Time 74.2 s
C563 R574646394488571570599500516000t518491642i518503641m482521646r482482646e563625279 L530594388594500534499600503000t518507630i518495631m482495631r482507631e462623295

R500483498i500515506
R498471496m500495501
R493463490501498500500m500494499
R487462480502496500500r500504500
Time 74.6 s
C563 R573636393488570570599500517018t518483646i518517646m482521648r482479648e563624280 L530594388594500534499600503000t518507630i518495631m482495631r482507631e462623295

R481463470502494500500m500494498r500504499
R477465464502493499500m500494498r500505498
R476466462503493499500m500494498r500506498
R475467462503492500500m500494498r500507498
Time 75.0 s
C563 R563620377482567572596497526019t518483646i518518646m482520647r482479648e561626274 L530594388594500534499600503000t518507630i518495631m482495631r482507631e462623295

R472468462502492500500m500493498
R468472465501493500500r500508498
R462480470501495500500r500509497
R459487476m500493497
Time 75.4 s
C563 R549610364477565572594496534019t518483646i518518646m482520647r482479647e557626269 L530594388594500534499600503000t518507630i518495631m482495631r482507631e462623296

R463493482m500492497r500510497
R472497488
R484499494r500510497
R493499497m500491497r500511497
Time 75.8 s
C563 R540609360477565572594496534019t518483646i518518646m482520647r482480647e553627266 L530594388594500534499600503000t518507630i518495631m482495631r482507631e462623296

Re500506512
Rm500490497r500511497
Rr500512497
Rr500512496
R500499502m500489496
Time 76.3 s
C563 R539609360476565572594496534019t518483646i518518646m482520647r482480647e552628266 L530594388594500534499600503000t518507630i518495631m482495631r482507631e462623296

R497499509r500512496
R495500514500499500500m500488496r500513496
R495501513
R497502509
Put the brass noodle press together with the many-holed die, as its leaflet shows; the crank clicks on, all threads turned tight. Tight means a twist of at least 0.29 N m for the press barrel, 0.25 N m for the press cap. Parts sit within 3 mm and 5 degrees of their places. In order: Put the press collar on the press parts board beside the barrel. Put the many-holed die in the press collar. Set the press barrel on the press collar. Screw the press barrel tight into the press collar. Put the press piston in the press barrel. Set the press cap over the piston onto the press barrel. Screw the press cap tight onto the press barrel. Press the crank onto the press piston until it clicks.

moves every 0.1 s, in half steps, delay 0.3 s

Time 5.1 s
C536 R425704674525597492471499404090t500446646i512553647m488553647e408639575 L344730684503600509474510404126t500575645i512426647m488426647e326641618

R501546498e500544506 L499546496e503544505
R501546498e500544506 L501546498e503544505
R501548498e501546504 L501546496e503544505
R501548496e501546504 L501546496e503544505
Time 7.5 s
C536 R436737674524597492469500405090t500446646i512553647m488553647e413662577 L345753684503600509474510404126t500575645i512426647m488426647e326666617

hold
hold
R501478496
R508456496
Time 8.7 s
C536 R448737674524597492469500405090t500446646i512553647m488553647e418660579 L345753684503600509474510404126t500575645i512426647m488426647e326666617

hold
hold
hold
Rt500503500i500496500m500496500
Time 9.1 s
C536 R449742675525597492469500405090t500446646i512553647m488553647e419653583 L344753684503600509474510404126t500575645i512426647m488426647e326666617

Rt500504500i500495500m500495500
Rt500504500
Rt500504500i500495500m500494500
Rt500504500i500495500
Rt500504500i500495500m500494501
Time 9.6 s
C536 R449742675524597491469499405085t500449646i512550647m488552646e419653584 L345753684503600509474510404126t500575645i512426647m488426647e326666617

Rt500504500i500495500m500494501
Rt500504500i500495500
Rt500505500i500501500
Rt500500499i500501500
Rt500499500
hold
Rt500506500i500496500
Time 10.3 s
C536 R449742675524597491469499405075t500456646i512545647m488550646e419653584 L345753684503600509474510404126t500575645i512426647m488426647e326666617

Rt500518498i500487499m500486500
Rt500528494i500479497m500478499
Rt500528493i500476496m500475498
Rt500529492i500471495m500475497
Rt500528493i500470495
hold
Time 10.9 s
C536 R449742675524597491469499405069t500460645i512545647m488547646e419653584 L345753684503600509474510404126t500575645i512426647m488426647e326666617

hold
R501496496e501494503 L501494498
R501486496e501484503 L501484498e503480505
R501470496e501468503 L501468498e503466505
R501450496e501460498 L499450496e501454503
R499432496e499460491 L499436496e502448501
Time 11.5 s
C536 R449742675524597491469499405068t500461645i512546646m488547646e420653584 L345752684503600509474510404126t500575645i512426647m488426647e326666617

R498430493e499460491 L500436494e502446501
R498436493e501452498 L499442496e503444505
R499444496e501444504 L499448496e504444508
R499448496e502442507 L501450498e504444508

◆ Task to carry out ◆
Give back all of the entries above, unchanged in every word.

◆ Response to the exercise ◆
Time 74.2 s
C563 R574646394488571570599500516000t518491642i518503641m482521646r482482646e563625279 L530594388594500534499600503000t518507630i518495631m482495631r482507631e462623295

R500483498i500515506
R498471496m500495501
R493463490501498500500m500494499
R487462480502496500500r500504500
Time 74.6 s
C563 R573636393488570570599500517018t518483646i518517646m482521648r482479648e563624280 L530594388594500534499600503000t518507630i518495631m482495631r482507631e462623295

R481463470502494500500m500494498r500504499
R477465464502493499500m500494498r500505498
R476466462503493499500m500494498r500506498
R475467462503492500500m500494498r500507498
Time 75.0 s
C563 R563620377482567572596497526019t518483646i518518646m482520647r482479648e561626274 L530594388594500534499600503000t518507630i518495631m482495631r482507631e462623295

R472468462502492500500m500493498
R468472465501493500500r500508498
R462480470501495500500r500509497
R459487476m500493497
Time 75.4 s
C563 R549610364477565572594496534019t518483646i518518646m482520647r482479647e557626269 L530594388594500534499600503000t518507630i518495631m482495631r482507631e462623296

R463493482m500492497r500510497
R472497488
R484499494r500510497
R493499497m500491497r500511497
Time 75.8 s
C563 R540609360477565572594496534019t518483646i518518646m482520647r482480647e553627266 L530594388594500534499600503000t518507630i518495631m482495631r482507631e462623296

Re500506512
Rm500490497r500511497
Rr500512497
Rr500512496
R500499502m500489496
Time 76.3 s
C563 R539609360476565572594496534019t518483646i518518646m482520647r482480647e552628266 L530594388594500534499600503000t518507630i518495631m482495631r482507631e462623296

R497499509r500512496
R495500514500499500500m500488496r500513496
R495501513
R497502509
Put the brass noodle press together with the many-holed die, as its leaflet shows; the crank clicks on, all threads turned tight. Tight means a twist of at least 0.29 N m for the press barrel, 0.25 N m for the press cap. Parts sit within 3 mm and 5 degrees of their places. In order: Put the press collar on the press parts board beside the barrel. Put the many-holed die in the press collar. Set the press barrel on the press collar. Screw the press barrel tight into the press collar. Put the press piston in the press barrel. Set the press cap over the piston onto the press barrel. Screw the press cap tight onto the press barrel. Press the crank onto the press piston until it clicks.

moves every 0.1 s, in half steps, delay 0.3 s

Time 5.1 s
C536 R425704674525597492471499404090t500446646i512553647m488553647e408639575 L344730684503600509474510404126t500575645i512426647m488426647e326641618

R501546498e500544506 L499546496e503544505
R501546498e500544506 L501546498e503544505
R501548498e501546504 L501546496e503544505
R501548496e501546504 L501546496e503544505
Time 7.5 s
C536 R436737674524597492469500405090t500446646i512553647m488553647e413662577 L345753684503600509474510404126t500575645i512426647m488426647e326666617

hold
hold
R501478496
R508456496
Time 8.7 s
C536 R448737674524597492469500405090t500446646i512553647m488553647e418660579 L345753684503600509474510404126t500575645i512426647m488426647e326666617

hold
hold
hold
Rt500503500i500496500m500496500
Time 9.1 s
C536 R449742675525597492469500405090t500446646i512553647m488553647e419653583 L344753684503600509474510404126t500575645i512426647m488426647e326666617

Rt500504500i500495500m500495500
Rt500504500
Rt500504500i500495500m500494500
Rt500504500i500495500
Rt500504500i500495500m500494501
Time 9.6 s
C536 R449742675524597491469499405085t500449646i512550647m488552646e419653584 L345753684503600509474510404126t500575645i512426647m488426647e326666617

Rt500504500i500495500m500494501
Rt500504500i500495500
Rt500505500i500501500
Rt500500499i500501500
Rt500499500
hold
Rt500506500i500496500
Time 10.3 s
C536 R449742675524597491469499405075t500456646i512545647m488550646e419653584 L345753684503600509474510404126t500575645i512426647m488426647e326666617

Rt500518498i500487499m500486500
Rt500528494i500479497m500478499
Rt500528493i500476496m500475498
Rt500529492i500471495m500475497
Rt500528493i500470495
hold
Time 10.9 s
C536 R449742675524597491469499405069t500460645i512545647m488547646e419653584 L345753684503600509474510404126t500575645i512426647m488426647e326666617

hold
R501496496e501494503 L501494498
R501486496e501484503 L501484498e503480505
R501470496e501468503 L501468498e503466505
R501450496e501460498 L499450496e501454503
R499432496e499460491 L499436496e502448501
Time 11.5 s
C536 R449742675524597491469499405068t500461645i512546646m488547646e420653584 L345752684503600509474510404126t500575645i512426647m488426647e326666617

R498430493e499460491 L500436494e502446501
R498436493e501452498 L499442496e503444505
R499444496e501444504 L499448496e504444508
R499448496e502442507 L501450498e504444508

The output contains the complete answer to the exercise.